Il caso

No ad una nuova seduta consiliare in videoconferenza. La richiesta delle opposizioni

Presentata formalmente l'istanza da Enzo Amendolagine, Enrico Capurso, Francesco Napoletano, Giorgia Preziosa, Alfonso Russo, Mauro Sasso, Francesco Spina

Cronaca
Bisceglie venerdì 22 maggio 2020
di La Redazione
Una seduta del Consiglio comunale di Bisceglie - archivio
Una seduta del Consiglio comunale di Bisceglie - archivio © BisceglieLive.it

I Consiglieri comunali di opposizione Enzo Amendolagine, Enrico Capurso, Francesco Napoletano, Giorgia Preziosa, Alfonso Russo, Mauro Sasso, Francesco Spina hanno formalizzato una istanza con cui richiedono la convocazione del Consiglio Comunale del prossimo 25 maggio in presenza anziché in videoconferenza.

La richiesta viene avanzata sulla base dell'importanza degli argomenti da trattare. In particolare quello relativo al «piano di lottizzazione della maglia 165, già calendarizzato nella seduta del Consiglio Comunale del 12 marzo 2020 e mai discusso, neppure nella seconda convocazione del 16 marzo 2020, andata deserta per la mancanza della maggioranza e del numero legale».

Ma anche perché ormai tutte le istituzioni nazionali e locali hanno ripreso la normale attività in presenza: ad esempio «il recente incontro nella Sala Consiliare, tenuto dall'Amministrazione comunale con i rappresentanti delle attività produttive; le attività del Senato della Repubblica, della Camera dei Deputati e delle rispettive commissioni, che si svolgono normalmente, nel rispetto delle norme di sicurezza sanitaria vigenti; lo svolgimento dei Consigli Comunali in altri comuni (per es., Molfetta) con le modalità tradizionali, pur nel rispetto delle distanze e dei dispositivi di protezione individuale».

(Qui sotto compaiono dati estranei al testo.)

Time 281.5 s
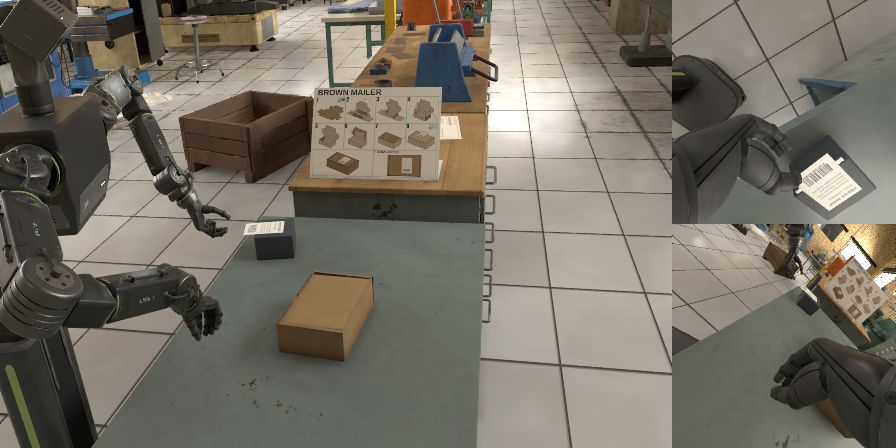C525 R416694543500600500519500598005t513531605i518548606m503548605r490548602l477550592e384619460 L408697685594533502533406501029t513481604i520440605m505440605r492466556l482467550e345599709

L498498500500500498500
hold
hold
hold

Per tutte queste ragioni i Consiglieri di opposizione esprimono «il proprio disappunto per la scelta di convocare il Consiglio Comunale del prossimo 25 maggio in videoconferenza, considerando che è palese, anche alla luce di quanto sopra, la possibilità di convocarlo a Palazzo S. Domenico, rispettando la normativa vigente sull'emergenza sanitaria e consentendo un dibattito ed una visione più efficaci».

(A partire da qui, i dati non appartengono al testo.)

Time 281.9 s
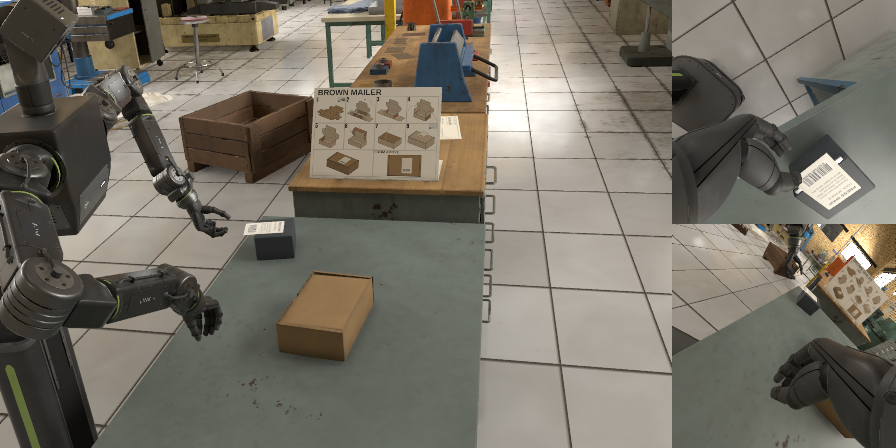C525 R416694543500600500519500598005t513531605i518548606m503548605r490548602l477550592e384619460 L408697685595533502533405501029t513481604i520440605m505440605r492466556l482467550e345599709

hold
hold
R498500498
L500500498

Quindi la richiesta: «svolgimento del Consiglio Comunale del prossimo 25 maggio nell'aula consiliare consueta di Palazzo San Domenico od in alternativa, laddove fossero ravvisate criticità per il rispetto delle norme sanitarie in vigore, in altri immobili di proprietà comunale (per es., palazzetto dello sport, palestre scolastiche, Santa Croce), che garantiscano, per la loro ampiezza, le misure di distanziamento sociale».